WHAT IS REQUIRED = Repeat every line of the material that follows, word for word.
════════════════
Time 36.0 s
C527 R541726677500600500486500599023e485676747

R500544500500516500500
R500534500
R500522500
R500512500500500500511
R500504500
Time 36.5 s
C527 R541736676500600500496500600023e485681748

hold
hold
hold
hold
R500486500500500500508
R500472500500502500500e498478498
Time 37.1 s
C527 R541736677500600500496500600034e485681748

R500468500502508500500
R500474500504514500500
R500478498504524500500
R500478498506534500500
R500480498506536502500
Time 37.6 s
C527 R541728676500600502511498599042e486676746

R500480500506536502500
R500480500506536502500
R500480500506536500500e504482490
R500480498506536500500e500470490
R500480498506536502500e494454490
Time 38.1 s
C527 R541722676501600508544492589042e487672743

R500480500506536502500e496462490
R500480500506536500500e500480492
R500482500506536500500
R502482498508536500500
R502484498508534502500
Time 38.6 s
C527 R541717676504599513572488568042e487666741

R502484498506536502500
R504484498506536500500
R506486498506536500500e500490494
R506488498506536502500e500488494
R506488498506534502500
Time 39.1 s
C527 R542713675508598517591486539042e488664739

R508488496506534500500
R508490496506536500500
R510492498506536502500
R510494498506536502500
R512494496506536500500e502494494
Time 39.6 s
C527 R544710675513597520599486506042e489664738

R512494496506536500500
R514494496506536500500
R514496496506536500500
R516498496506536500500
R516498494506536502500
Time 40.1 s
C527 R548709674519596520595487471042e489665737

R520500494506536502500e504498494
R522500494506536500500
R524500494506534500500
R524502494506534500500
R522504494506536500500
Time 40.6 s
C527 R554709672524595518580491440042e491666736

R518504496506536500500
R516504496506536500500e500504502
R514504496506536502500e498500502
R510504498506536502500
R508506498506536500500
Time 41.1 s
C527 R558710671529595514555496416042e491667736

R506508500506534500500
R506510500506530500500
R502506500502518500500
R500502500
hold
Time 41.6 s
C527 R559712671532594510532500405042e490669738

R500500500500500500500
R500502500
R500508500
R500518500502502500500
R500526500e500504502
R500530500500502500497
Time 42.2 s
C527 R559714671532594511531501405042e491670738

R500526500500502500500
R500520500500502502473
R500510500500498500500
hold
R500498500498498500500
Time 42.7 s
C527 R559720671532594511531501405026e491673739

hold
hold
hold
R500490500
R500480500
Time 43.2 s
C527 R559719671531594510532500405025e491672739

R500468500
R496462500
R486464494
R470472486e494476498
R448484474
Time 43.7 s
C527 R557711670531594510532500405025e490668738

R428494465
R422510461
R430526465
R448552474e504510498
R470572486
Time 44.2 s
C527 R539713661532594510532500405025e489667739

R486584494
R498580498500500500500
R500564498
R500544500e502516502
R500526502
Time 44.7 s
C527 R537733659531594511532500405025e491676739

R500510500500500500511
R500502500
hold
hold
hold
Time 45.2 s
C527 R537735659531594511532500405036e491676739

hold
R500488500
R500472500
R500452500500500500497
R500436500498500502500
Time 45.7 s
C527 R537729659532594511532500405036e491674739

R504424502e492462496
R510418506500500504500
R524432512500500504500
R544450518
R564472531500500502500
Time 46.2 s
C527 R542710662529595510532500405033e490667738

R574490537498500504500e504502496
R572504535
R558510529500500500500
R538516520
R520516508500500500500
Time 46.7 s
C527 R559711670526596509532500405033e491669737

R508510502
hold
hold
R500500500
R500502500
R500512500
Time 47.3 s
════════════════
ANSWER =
Time 36.0 s
C527 R541726677500600500486500599023e485676747

R500544500500516500500
R500534500
R500522500
R500512500500500500511
R500504500
Time 36.5 s
C527 R541736676500600500496500600023e485681748

hold
hold
hold
hold
R500486500500500500508
R500472500500502500500e498478498
Time 37.1 s
C527 R541736677500600500496500600034e485681748

R500468500502508500500
R500474500504514500500
R500478498504524500500
R500478498506534500500
R500480498506536502500
Time 37.6 s
C527 R541728676500600502511498599042e486676746

R500480500506536502500
R500480500506536502500
R500480500506536500500e504482490
R500480498506536500500e500470490
R500480498506536502500e494454490
Time 38.1 s
C527 R541722676501600508544492589042e487672743

R500480500506536502500e496462490
R500480500506536500500e500480492
R500482500506536500500
R502482498508536500500
R502484498508534502500
Time 38.6 s
C527 R541717676504599513572488568042e487666741

R502484498506536502500
R504484498506536500500
R506486498506536500500e500490494
R506488498506536502500e500488494
R506488498506534502500
Time 39.1 s
C527 R542713675508598517591486539042e488664739

R508488496506534500500
R508490496506536500500
R510492498506536502500
R510494498506536502500
R512494496506536500500e502494494
Time 39.6 s
C527 R544710675513597520599486506042e489664738

R512494496506536500500
R514494496506536500500
R514496496506536500500
R516498496506536500500
R516498494506536502500
Time 40.1 s
C527 R548709674519596520595487471042e489665737

R520500494506536502500e504498494
R522500494506536500500
R524500494506534500500
R524502494506534500500
R522504494506536500500
Time 40.6 s
C527 R554709672524595518580491440042e491666736

R518504496506536500500
R516504496506536500500e500504502
R514504496506536502500e498500502
R510504498506536502500
R508506498506536500500
Time 41.1 s
C527 R558710671529595514555496416042e491667736

R506508500506534500500
R506510500506530500500
R502506500502518500500
R500502500
hold
Time 41.6 s
C527 R559712671532594510532500405042e490669738

R500500500500500500500
R500502500
R500508500
R500518500502502500500
R500526500e500504502
R500530500500502500497
Time 42.2 s
C527 R559714671532594511531501405042e491670738

R500526500500502500500
R500520500500502502473
R500510500500498500500
hold
R500498500498498500500
Time 42.7 s
C527 R559720671532594511531501405026e491673739

hold
hold
hold
R500490500
R500480500
Time 43.2 s
C527 R559719671531594510532500405025e491672739

R500468500
R496462500
R486464494
R470472486e494476498
R448484474
Time 43.7 s
C527 R557711670531594510532500405025e490668738

R428494465
R422510461
R430526465
R448552474e504510498
R470572486
Time 44.2 s
C527 R539713661532594510532500405025e489667739

R486584494
R498580498500500500500
R500564498
R500544500e502516502
R500526502
Time 44.7 s
C527 R537733659531594511532500405025e491676739

R500510500500500500511
R500502500
hold
hold
hold
Time 45.2 s
C527 R537735659531594511532500405036e491676739

hold
R500488500
R500472500
R500452500500500500497
R500436500498500502500
Time 45.7 s
C527 R537729659532594511532500405036e491674739

R504424502e492462496
R510418506500500504500
R524432512500500504500
R544450518
R564472531500500502500
Time 46.2 s
C527 R542710662529595510532500405033e490667738

R574490537498500504500e504502496
R572504535
R558510529500500500500
R538516520
R520516508500500500500
Time 46.7 s
C527 R559711670526596509532500405033e491669737

R508510502
hold
hold
R500500500
R500502500
R500512500
Time 47.3 s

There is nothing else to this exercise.